I Built an AI Agent Orchestrator Where Gemma 4 Only Knows What You Teach It

#devchallenge #gemmachallenge #gemma #springboot

Gemma 4 Challenge: Build With Gemma 4 Submission

This is a submission for the Gemma 4 Challenge: Build with Gemma 4

What I Built

GemmaOrch is a skill-based AI agent orchestrator: you define what an agent knows by dropping Markdown files into a folder, assign those skills to a named agent, and chat with it. The agent powered by Gemma 4 will only answer within the boundaries of those files — it refuses anything outside scope with a precise phrase, never hallucinates expertise it wasn't given.

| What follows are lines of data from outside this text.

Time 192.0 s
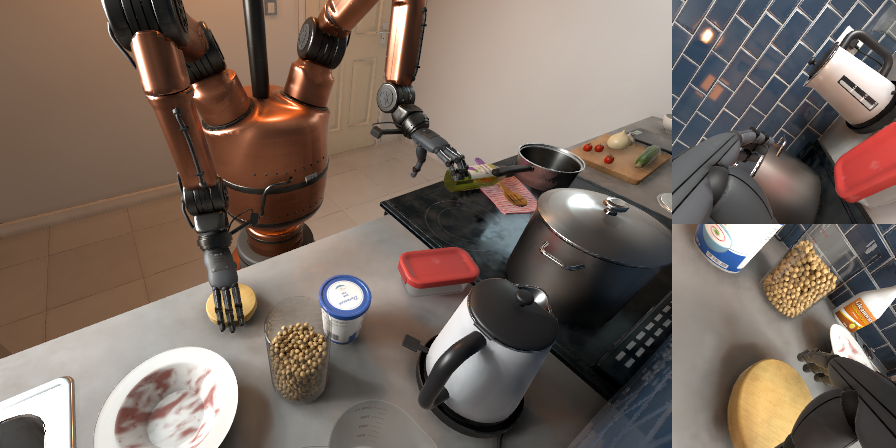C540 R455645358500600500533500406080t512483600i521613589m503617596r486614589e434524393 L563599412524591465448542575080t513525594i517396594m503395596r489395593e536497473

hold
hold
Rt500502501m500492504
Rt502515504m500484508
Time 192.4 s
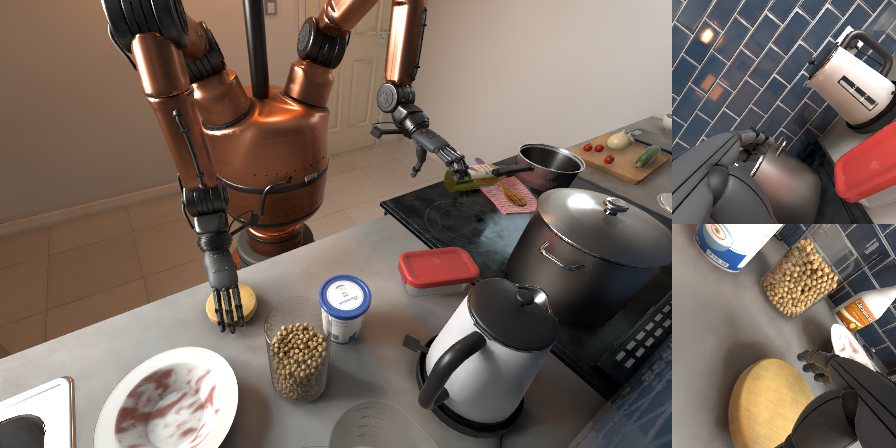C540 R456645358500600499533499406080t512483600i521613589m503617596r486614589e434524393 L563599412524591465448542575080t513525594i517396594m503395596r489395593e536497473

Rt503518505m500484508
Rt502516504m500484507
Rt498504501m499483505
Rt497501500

The core idea: agent behavior lives in .md files, not in code. No prompts hardcoded in the application. No domain logic baked into the service layer. The skill files are
the agent.

What it solves: building specialized AI assistants usually means either fine-tuning a model (expensive, slow to iterate) or writing complex prompt engineering into your codebase (brittle, hard to maintain). GemmaOrch separates the two concerns — the orchestration logic stays in Java, the expertise lives in plain Markdown that anyone can read and edit.

Key features:

Skill-driven agents — each agent's system prompt is built entirely from its assigned skill files at runtime.
GitHub skill importer — paste a public GitHub folder URL and GemmaOrch fetches every .md file recursively, creating the skill locally.
Streaming chat — token-by-token streaming via Spring WebFlux, rendered as Markdown client-side.
MCP server — every agent is automatically exposed as a JSON-RPC 2.0 tool on POST /mcp, callable from Claude Code, Cursor, or any MCP-compatible IDE.
REST API — POST /api/chat/{agentId} for integrating agents into external services, with a one-click "Copy curl" button in the UI.
Zero infrastructure — H2 file-based database, no external services required beyond the AI Studio API key.

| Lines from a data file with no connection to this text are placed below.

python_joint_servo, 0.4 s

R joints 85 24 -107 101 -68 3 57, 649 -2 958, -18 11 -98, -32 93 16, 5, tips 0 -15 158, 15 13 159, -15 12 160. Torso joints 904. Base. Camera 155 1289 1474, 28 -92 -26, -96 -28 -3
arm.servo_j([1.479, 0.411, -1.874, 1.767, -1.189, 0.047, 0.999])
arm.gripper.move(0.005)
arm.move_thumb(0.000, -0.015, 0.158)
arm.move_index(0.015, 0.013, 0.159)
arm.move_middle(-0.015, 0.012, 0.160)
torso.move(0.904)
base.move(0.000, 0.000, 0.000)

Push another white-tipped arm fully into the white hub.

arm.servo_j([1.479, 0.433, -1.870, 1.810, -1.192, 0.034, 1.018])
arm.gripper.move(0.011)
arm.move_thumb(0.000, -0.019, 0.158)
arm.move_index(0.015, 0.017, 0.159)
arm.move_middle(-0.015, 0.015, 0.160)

Built with: Java 25 · Spring Boot 3.5 · Spring AI 1.1.5 · Thymeleaf · HTMX 2.0

Demo

The app runs locally — see the Quick Start in the repo or the Docker section to spin it up in two commands.

Dashboard — 3-panel layout (skills · main · agents):

Creating and importing skills:

Chatting with a skill-scoped agent:

API Access panel — copy the curl command directly from the agent detail view:

Agents as MCP tools in the IDE:

Code

Repository: Bzaid94/gemmorch-agents

How I Used Gemma 4

I used the gemma-4-31b-it model — the 31B dense instruction-tuned variant — via Google AI Studio through Spring AI's spring-ai-starter-model-google-genai.

Why the 31B dense, specifically:

The project enforces a hard constraint: agents must refuse anything outside their assigned skills and must do so with an exact phrase. This is a correctness requirement, not a quality preference — if the constraint breaks, the product doesn't work.

I tested smaller variants first. The 4B model followed the constraint most of the time, but would occasionally drift: offering "related" information outside its skills, or partially revealing the system prompt when directly asked. With the 31B dense, these failures essentially disappeared. The constraint held reliably across multi-turn conversations and adversarial inputs.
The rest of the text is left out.